I’m ashamed of this. And I’m ashamed of us parents, too. How did we arrive at this moment in educational history where we spend more time checking our children’s grades than discussing the books they’ve read? Because of us, our children are now so focused on the trees of rank that there’s no way they can see the lush forest of learning.
To wit: the PupilPath saga. Up until a few weeks prior to my daughter’s exams, she told me, if her grade in any given subject was a 90 or above, it appeared online as blue, replete with little gold stars next to the grade (yes, I finally had to borrow my daughter’s password and log-in to check this fact, and I deeply regret it); 80–90 was green; 65–80 was yellow. Are you with me so far? Good. Now, apparently, some evil motherfucker in the administrator decided to mess with this perfectly adequate reward system and changed the color-coding such that only grades of 98 and above would be blue, leaving all the grades in the 80–97.99 as green.
Green! The horror! The horror!
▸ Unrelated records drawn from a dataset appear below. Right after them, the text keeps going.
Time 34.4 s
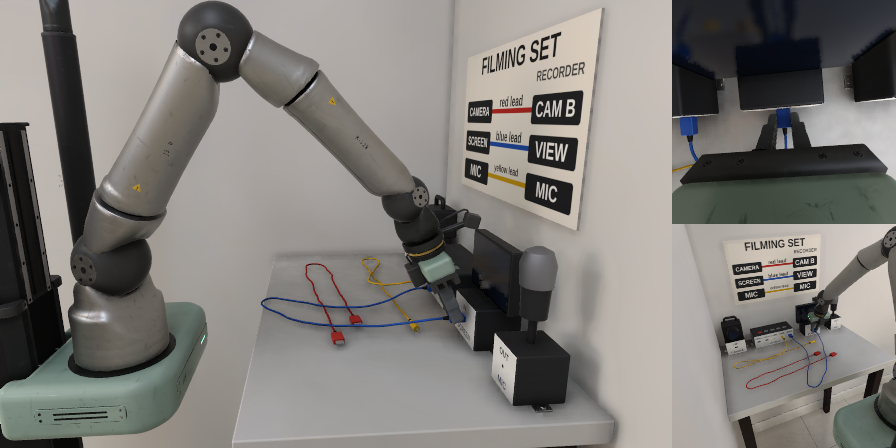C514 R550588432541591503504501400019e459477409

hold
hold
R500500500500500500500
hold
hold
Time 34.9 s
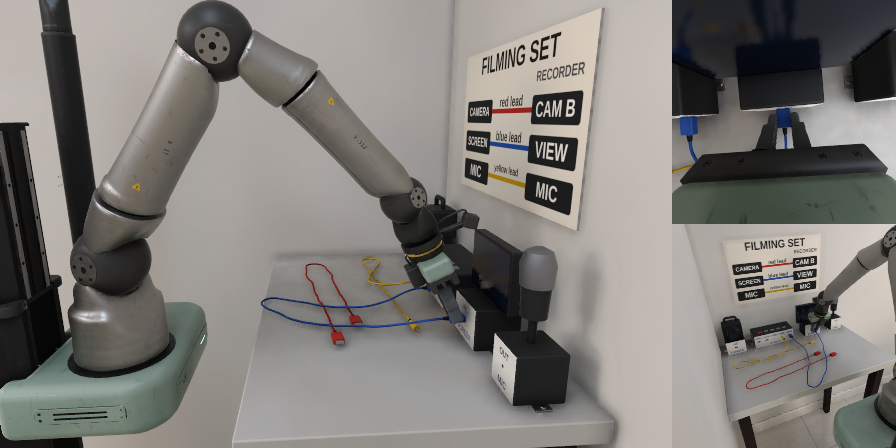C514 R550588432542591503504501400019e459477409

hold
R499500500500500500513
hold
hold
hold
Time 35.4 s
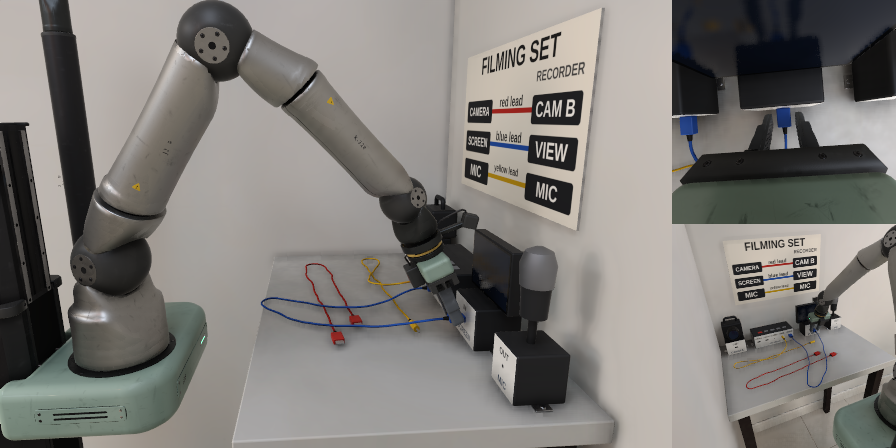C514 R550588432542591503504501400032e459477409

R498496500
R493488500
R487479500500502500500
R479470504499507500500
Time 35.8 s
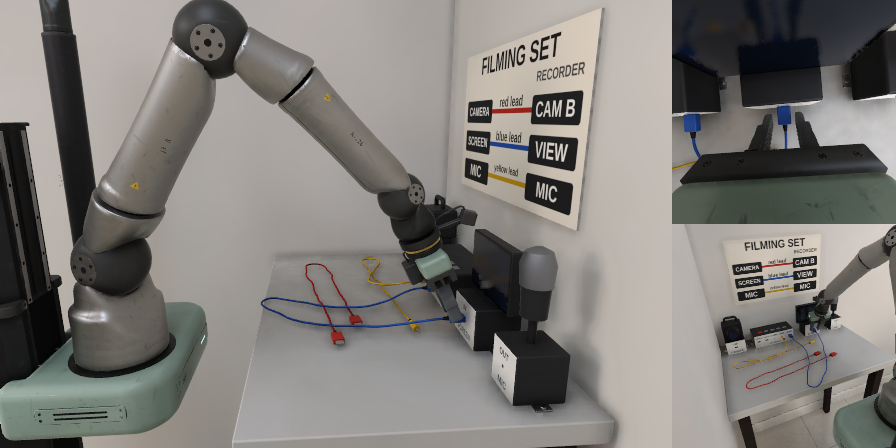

Can you imagine?
The parents freaked out, demanding that their children bring their grades up from green to blue: the exact same grades they’d had before, only with a different color! Students took to an anonymous confessions page on Facebook, where one student wrote, “Everyone thinks that the whole ‘changing the colors of the PupilPath’ thing is useless, but hear me out. Those stars are the only things that make me feel accomplished, at the end of the day. Like at least I got something back after all my hard work. I know that sounds stupid but the smallest change can have a big effect.”
When I read that confession, I wanted to cry. We have put the cart so far in front of the horse that horse and cart may as well be in two different time zones. Over 1,700 students—nearly half the student body of my daughter’s school—took time out of their busy lives to cast their votes to reinstate the color blue for any score of 90 and above. Just think if all that energy could have been spent, say, reading Proust. Or solving a difficult math theorem. Or studying string theory. Wouldn’t that have been a better use of our students’ time?
There’s a cost to all of this constant color-coding, gold-starring, and grade-checking, this virtual arms race to college, and it’s a hell of a lot larger than the $260 I paid out of pocket to deal with the ugly growth on the roof of my daughter’s mouth. We have sold our souls, our children’s minds, and our sanity to the illusion of control that up-to-the-minute online data gives us.
But go ahead, call me the freak. I’ll be in my room reading a book or making some art, or I’ll be out in the woods taking a hike and pondering the miracle of existence, which is the reward I finally get, at my age, for knowing what’s important.